Monday, January 30, 2006

Palestine, the Supplicant Society

With the victory of Hamas in the Palestinian elections there are already reports of unrest by armed gangs affiliated with the defeated Fatah movement (the core of the old Palestine Liberation Organization), and predictions of more. To understand why the Fatah gunmen and cronies have so much to lose it is important to understand what kind of government is in charge of the Palestinian pseudo-state. The table below shows the ten nations and territories (out of 160 for which data are available) with the highest ratio of government consumption spending to GDP, according to the World Bank:

CountryGovt. consn./GDP (%)
St. Lucia26.95
West Bank & Gaza51.74

Government consumption spending is spending for immediate purchases of goods and services. It does not generally include welfare-state transfers, and is the most discretionary type of public spending. The Palestinian territories are thus the biggest nanny state in the world, by a substantial margin. Much of this money comes from foreign governments –- Arab states, the EU and the U.S. in particular. Much of it in turn is spent on pure pacification of Palestinians made restless by a dysfunctional economy.
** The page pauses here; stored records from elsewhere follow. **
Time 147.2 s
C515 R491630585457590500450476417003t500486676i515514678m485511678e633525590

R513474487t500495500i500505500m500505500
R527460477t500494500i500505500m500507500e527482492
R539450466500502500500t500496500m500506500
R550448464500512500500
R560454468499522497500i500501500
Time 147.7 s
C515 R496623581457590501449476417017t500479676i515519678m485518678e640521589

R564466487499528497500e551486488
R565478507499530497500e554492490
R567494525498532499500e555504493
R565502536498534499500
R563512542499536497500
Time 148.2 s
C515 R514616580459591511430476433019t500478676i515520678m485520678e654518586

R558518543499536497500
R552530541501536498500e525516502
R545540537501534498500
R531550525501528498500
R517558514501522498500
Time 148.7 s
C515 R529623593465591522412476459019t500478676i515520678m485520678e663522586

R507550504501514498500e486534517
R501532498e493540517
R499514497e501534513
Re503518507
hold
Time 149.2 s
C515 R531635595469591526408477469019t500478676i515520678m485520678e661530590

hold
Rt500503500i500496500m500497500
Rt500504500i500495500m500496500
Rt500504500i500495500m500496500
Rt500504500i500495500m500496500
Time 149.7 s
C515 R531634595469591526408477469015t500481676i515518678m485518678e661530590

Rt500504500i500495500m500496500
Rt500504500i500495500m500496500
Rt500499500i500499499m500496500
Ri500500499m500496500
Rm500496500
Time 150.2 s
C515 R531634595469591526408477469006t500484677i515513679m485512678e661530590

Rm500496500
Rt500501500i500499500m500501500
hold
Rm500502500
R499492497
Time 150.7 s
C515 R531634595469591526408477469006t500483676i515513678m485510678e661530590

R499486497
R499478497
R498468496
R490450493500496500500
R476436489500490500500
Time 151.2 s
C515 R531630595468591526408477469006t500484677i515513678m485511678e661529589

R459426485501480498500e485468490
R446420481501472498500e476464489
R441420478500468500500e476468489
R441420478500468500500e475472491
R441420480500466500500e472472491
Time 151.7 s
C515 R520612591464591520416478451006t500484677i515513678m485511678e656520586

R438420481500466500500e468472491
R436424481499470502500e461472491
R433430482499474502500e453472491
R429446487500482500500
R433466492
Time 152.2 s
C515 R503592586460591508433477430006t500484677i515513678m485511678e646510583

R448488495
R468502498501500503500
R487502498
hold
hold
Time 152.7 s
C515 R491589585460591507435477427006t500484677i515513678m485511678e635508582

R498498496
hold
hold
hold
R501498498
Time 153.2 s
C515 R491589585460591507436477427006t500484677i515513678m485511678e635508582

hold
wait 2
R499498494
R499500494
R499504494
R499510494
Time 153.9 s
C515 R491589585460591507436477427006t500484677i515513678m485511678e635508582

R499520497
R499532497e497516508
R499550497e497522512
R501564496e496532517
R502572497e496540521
Astonishingly, according to the remarks of outgoing Palestianian economy minister Mazen Sinokort paraphrased in the LA Times and The International Herald Tribune, public employees are the “breadwinners for 30 percent of Palestinian families.”

Palestine is thus now perhaps the world’s limit case of what Anne Krueger once called the “rent-seeking society,” a society where who prospers and who does not is mostly dependent on who has an in with the bloated state ministries. The eviction of Fatah means that all of those on the PA’s foreign-funded swollen payrolls now risk losing the ability to feed their families. All too many developing countries have fallen into the rent-seeking trap, where people need to curry favor with the state to survive and the state’s decision-makers in turn expand their control over society to give them more leverage to extract bribes. But the difference between the PA and, say, Zimbabwe is that the world has had too much emotional investment in the Palestinian enterprise to let it fail. The economic dysfunction resulting from such a society, in other words, was kept at bay by a massive inflow of foreign funds. Good money has been poured after bad, and the result has become a society of supplicants, dependent first on Arafat and now on Fatah more generally for support.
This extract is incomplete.